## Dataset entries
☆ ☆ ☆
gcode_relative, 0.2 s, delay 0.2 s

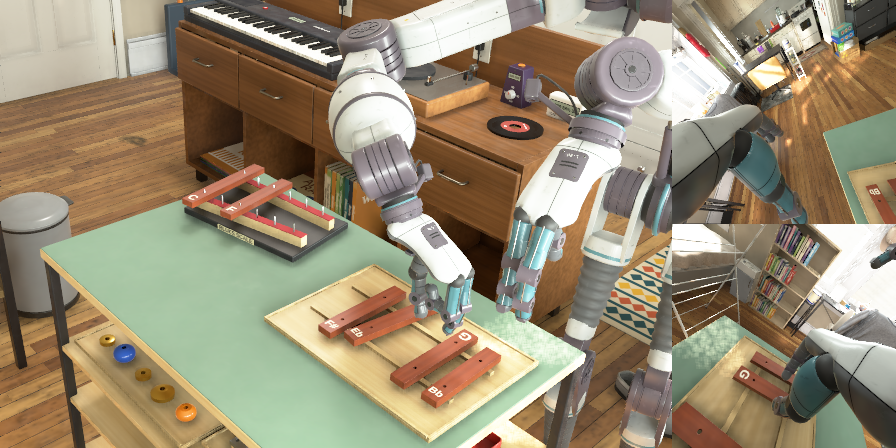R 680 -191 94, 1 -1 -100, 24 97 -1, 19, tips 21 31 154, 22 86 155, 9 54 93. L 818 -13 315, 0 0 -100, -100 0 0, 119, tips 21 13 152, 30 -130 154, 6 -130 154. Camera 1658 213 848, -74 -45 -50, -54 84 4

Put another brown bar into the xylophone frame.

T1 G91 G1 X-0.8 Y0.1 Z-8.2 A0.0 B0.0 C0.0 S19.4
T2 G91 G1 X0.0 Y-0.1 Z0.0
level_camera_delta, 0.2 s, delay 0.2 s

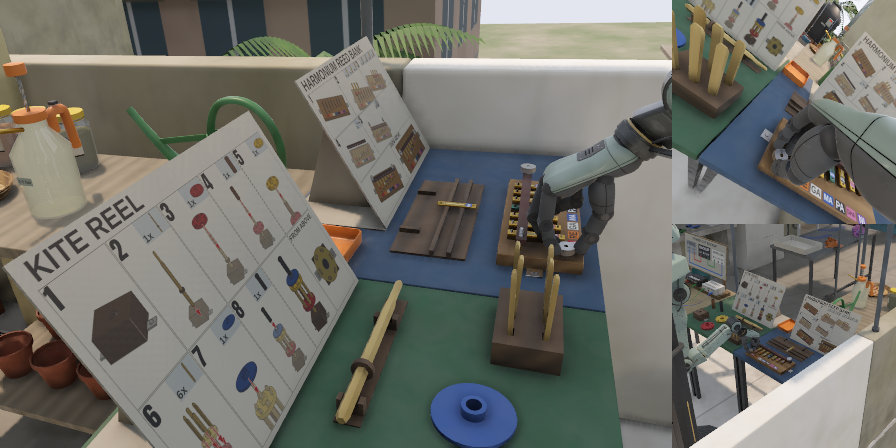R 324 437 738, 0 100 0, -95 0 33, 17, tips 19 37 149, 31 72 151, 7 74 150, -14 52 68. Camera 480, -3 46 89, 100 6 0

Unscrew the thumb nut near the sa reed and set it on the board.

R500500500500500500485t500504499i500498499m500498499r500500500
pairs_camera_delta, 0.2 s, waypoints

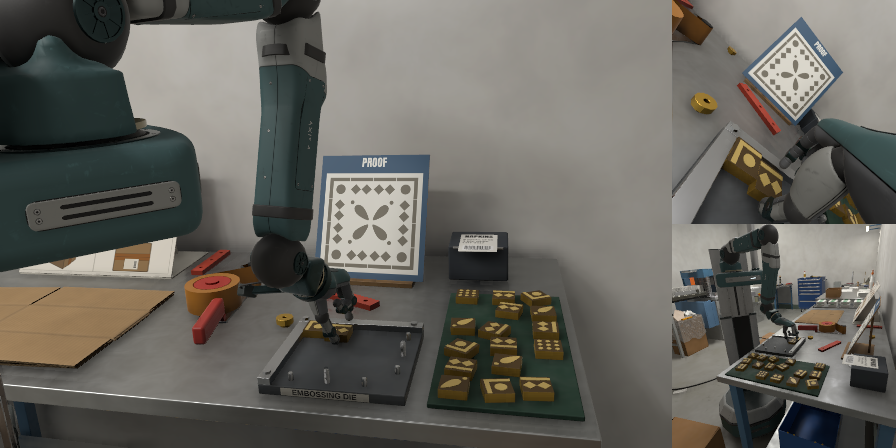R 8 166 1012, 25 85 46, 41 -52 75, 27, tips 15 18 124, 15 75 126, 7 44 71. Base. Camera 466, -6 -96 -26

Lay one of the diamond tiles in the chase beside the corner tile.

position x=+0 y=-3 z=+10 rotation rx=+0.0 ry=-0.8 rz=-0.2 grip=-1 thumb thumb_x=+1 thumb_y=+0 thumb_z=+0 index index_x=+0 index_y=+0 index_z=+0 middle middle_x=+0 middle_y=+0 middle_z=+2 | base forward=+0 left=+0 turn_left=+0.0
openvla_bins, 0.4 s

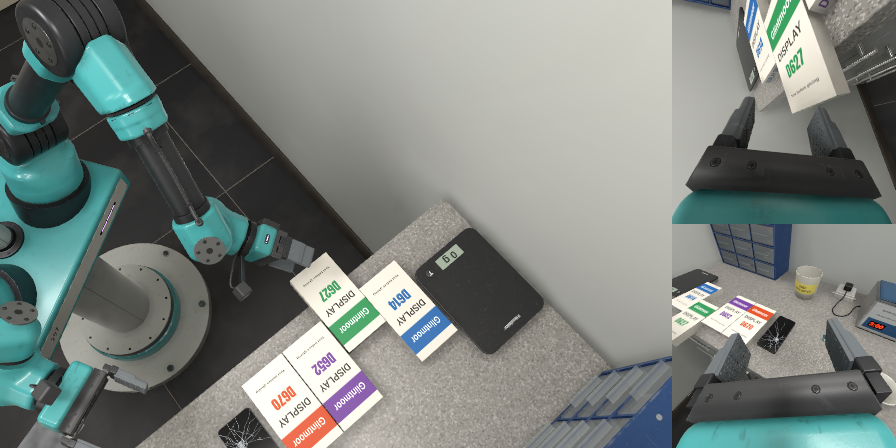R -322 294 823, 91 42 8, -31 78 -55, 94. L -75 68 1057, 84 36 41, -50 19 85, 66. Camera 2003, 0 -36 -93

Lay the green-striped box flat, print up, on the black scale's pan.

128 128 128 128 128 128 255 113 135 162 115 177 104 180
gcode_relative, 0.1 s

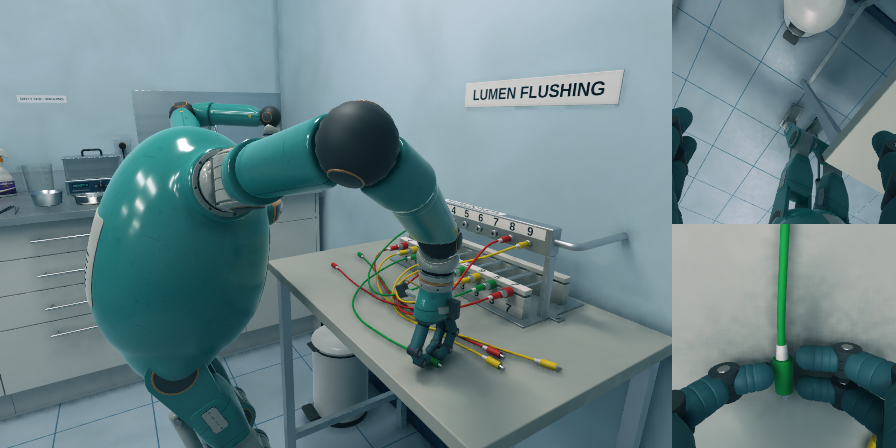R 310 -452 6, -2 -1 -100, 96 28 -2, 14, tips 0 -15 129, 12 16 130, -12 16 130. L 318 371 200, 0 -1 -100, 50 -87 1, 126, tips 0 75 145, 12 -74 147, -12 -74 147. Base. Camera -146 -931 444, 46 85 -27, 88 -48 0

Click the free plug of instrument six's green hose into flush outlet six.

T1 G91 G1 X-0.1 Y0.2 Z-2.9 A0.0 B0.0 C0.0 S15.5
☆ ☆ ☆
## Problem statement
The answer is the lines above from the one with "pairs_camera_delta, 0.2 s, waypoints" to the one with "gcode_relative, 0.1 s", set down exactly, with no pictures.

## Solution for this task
pairs_camera_delta, 0.2 s, waypoints

R 8 166 1012, 25 85 46, 41 -52 75, 27, tips 15 18 124, 15 75 126, 7 44 71. Base. Camera 466, -6 -96 -26

Lay one of the diamond tiles in the chase beside the corner tile.

position x=+0 y=-3 z=+10 rotation rx=+0.0 ry=-0.8 rz=-0.2 grip=-1 thumb thumb_x=+1 thumb_y=+0 thumb_z=+0 index index_x=+0 index_y=+0 index_z=+0 middle middle_x=+0 middle_y=+0 middle_z=+2 | base forward=+0 left=+0 turn_left=+0.0
openvla_bins, 0.4 s

R -322 294 823, 91 42 8, -31 78 -55, 94. L -75 68 1057, 84 36 41, -50 19 85, 66. Camera 2003, 0 -36 -93

Lay the green-striped box flat, print up, on the black scale's pan.

128 128 128 128 128 128 255 113 135 162 115 177 104 180
gcode_relative, 0.1 s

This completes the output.